Furthermore, four hub genes POLD1, PON2, SMS, and THEM5 were identified as biomarkers in LSCC. Among these four genes, SMS has been identified as a prognostic signature in LSCC (25,26). SMS participates in the polyamine metabolic pathway, and its inhibitors suppress tumor cell malignance, indicating that it may be an oncogene (25,27). PON2 is an intracellular antioxidant enzyme positioned within the inner mitochondrial membrane (28). PON2 has been found to overexpression in cancer cells, contributing to tumor progression by mitochondrial prevention from oxidative stress and apoptosis (29). Similarly, our study showed that expression of SMS and PON2 was higher in the high-risk group, and LSCC patients with high levels of SMS and PON2 had shorter survival time. POLD1, an integral member of the DNA polymerase δ complex, serves as both a catalytic and proofreading subunit, playing a vital role in DNA replication and repair mechanisms (30). Numerous carcinogenic factors stimulate the proliferation of cancer cells by elevating the expression of POLD1 (31,32). Bold et al. found that POLD1 was associated with survival of head and neck cancer (33). THEM5 is partial to the mitochondrial proteome, and THEM5 knockout would lead to alterations of mitochondrial morphology and function in mice (34). The role of POLD1 and THEM5 has rarely been analyzed in LSCC before. Our research revealed that both POLD1 and THEM5 expression levels were lower in the high-risk group, and the low levels of POLD1 and THEM5 indicated a poor prognosis for LSCC patients. Functionally, these four genes were closely related to signaling pathways that function in tumor initiation and progression, such as PI3K-AKT-mTOR, TGF-β, Wnt-β catenin pathways, and IL2-STAT5 pathways. The PI3K-AKT-mTOR, TGF-β, and Wnt-β catenin signaling plays a crucial role in tumorigenesis. Activation of PI3K-AKT-mTOR and Wnt-β catenin and TGF-β inhibition promote LSCC cell proliferation, migration, and invasion (35-37). Moreover, a large number of studies demonstrated that these signal pathways were all involved in the immune response (38-40). Besides, the function of IL2-STAT5 was also enriched in immune cell proliferation. A further study claimed that IL2-STAT5-mTOR activation could regulate tumor-reactive CD8+ T-cell exhaustion, resulting in the malignant progression of tumors (41). These results indicated that hub genes may promote the development of BC cells by regulating the activation of immune cells.

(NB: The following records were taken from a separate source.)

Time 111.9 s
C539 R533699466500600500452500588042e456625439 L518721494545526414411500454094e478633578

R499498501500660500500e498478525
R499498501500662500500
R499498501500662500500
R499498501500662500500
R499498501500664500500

Considering the importance of the immune microenvironment in tumor progression, we further compared the difference in immune cell infiltration in low- and high-risk groups. Immune cells are important to TME of LSCC (42). NK cells are a key component of the innate immune system, capable of efficiently recognizing and killing undifferentiated tumor cells (43). T cells are a major part of the adaptive immune response in TME, with higher CD8+ T cell infiltration associated with better prognosis (44). In this study, we identified five immune cell populations with significantly different levels of infiltration, including CD4+ central memory T cells, CD8+ naive T cells, CD8+ T cells, NK T cells, and Th1 cells. All of them exhibited higher infiltration levels in the low-risk group, indicating that the immune system in the low-risk group was more effective at recognizing and clearing LSCC cells. In addition, regulatory factors in the TME play key roles in tumor angiogenesis and metastasis. In this study, we found that the immune checkpoint regulators IL6 and VTCN1 were highly expressed in high-risk individuals, while RAET1E and TNFRSF25 were lowly expressed. Production of IL6 in cancers induces tumor immune evasion (45). High expression of VTCN1 is correlated with poor response to immunotherapy (46), while TNFRSF25 promotes CD8+ T cell response and anti-tumor immunity (47). These findings suggest that the poor prognosis of high-risk individuals with LSCC may be caused by immune escape to a certain extent which further results in the lower sensitivity to immunotherapy.
Conclusions
In conclusion, this comprehensive analysis elucidates the significance of MMRGs in LSCC prognosis. The developed prognostic model based on four hub MMRGs provides a reliable tool for predicting patient outcomes. Additionally, the findings shed light on the underlying molecular mechanisms, alteration of tumor immune microenvironment, and mutation, offering potential avenues for targeted therapy and personalized medicine in LSCC management.
Acknowledgments
None.
Footnote
Reporting Checklist: The authors have completed the TRIPOD reporting checklist. Available at https://tcr.amegroups.com/article/view/10.21037/tcr-24-1436/rc
Peer Review File: Available at https://tcr.amegroups.com/article/view/10.21037/tcr-24-1436/prf
Funding: None.
Conflicts of Interest: Both authors have completed the ICMJE uniform disclosure form (available at https://tcr.amegroups.com/article/view/10.21037/tcr-24-1436/coif). The authors have no conflicts of interest to declare.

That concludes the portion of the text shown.